Other students were of the same opinion as Empar and also stated that this was the main objective of the subject. This trend represents a limited and instrumentalist view of the functions of PE, making it a curricular element intended solely to keep the school population within acceptable health parameters. This could be constructed as a healthist function of PE (Colquhoun, 1990; Tinning, 1990) which devalues the pupils’ social functions and all-round development, to name but some issues, and which have been attributed to it in recent years (López Pastor et al., 2016).

Nevertheless, this idea is usually totally linked to the use of free time in a responsible way that is beneficial to health (Devís, 2001).

It is like teaching us to move and not spend the day playing video-games. I mean, running, doing a bit of sport rather than lounging on the sofa all day. Also to teach us that sport can be good fun and healthy at the same time (Pau, pupil).

The subject was addressed as a way of generating resources that they could leverage to fill their leisure time, both at school and in adult life (Devís, 2001). In fact, this link between PE and leisure and recreation was very close in some cases, to the extent that the subject was regarded as a space for leisure or recreation in the school syllabus.

PE is used more or less to get some exercise and, at least as far as I’m concerned, as a form, of amusement, isn’t it? I mean it’s about getting away from the whole classroom thing, chairs and desks and homework and all that… As well as having a bit of fun, doing activities… It’s about not just sitting around, but getting some exercise, moving your muscles (Pau, pupil).

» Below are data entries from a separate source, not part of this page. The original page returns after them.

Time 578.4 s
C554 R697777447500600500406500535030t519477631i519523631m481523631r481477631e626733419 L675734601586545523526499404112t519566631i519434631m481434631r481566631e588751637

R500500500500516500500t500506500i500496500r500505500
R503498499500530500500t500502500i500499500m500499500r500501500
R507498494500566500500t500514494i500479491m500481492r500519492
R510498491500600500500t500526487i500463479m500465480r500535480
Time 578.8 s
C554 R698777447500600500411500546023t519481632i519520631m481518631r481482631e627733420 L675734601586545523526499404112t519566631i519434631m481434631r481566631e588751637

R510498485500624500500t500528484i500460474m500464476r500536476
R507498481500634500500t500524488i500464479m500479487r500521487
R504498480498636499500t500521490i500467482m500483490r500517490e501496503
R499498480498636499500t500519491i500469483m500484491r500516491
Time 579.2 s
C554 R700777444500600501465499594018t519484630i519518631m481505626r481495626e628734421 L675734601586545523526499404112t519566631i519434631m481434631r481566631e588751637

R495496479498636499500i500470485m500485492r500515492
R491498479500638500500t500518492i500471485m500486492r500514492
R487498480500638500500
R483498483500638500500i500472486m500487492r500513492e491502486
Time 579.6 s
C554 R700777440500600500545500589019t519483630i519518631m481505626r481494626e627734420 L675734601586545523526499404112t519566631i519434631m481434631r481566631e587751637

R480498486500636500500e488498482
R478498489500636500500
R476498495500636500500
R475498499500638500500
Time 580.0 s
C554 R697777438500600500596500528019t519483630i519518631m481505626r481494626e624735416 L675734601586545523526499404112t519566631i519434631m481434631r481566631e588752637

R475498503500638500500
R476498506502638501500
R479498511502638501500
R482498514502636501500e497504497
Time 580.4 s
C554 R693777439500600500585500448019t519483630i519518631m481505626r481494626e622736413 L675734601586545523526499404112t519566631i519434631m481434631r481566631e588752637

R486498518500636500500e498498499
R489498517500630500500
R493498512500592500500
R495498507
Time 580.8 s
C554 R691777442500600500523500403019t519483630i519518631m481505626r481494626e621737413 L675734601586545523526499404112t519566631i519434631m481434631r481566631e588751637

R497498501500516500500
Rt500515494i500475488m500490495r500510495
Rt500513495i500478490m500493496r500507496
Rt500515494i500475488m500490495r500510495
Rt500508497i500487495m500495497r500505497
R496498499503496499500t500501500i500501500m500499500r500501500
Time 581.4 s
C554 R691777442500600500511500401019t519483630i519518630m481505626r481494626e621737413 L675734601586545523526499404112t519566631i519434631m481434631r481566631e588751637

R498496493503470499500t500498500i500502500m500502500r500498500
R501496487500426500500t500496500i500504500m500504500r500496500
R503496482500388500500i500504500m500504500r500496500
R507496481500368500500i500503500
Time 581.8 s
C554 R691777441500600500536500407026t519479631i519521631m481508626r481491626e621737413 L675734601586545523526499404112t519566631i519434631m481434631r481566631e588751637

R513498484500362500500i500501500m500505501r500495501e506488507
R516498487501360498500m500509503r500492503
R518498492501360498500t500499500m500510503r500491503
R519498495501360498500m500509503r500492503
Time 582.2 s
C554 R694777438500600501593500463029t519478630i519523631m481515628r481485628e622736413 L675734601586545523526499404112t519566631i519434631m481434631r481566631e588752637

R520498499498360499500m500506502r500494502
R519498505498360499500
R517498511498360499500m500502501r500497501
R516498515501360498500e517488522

Therefore, the pupils regarded PE not necessarily as a subject that provides motor training through motor training, but rather as one that fulfils the sole function of amusement (Tinning, 1992). When the teacher was questioned about the main objective of his subject, he said that his basic premise in designing classes was to convey a set of values, an intention which was apparently removed from the pupils’ perceptions. And the operative word is “apparently removed”, because the subject ultimately continues to be regarded as an instrument, either to improve health or to instil values, and this divests it of its educational mainstays, leading it to be associated with the prevailing technical discourse. Education through movement, if we recall Arnold’s taxonomy (1991), is fully embodied in this point. Moreover, the pupils’ perception is often related to the way in which the teacher imparts the subject beyond any explicit intentions the teacher may have. In this regard, authors such as Bain (1976) found that the real intention of PE teaching staff was, first and foremost, to increase pupil participation and amusement, keeping them occupied and active in the course of the sessions while avoiding conflicts. This purpose fits in better with the perception of the pupils in this study than with the teacher’s claims with regard to the subject’s priorities.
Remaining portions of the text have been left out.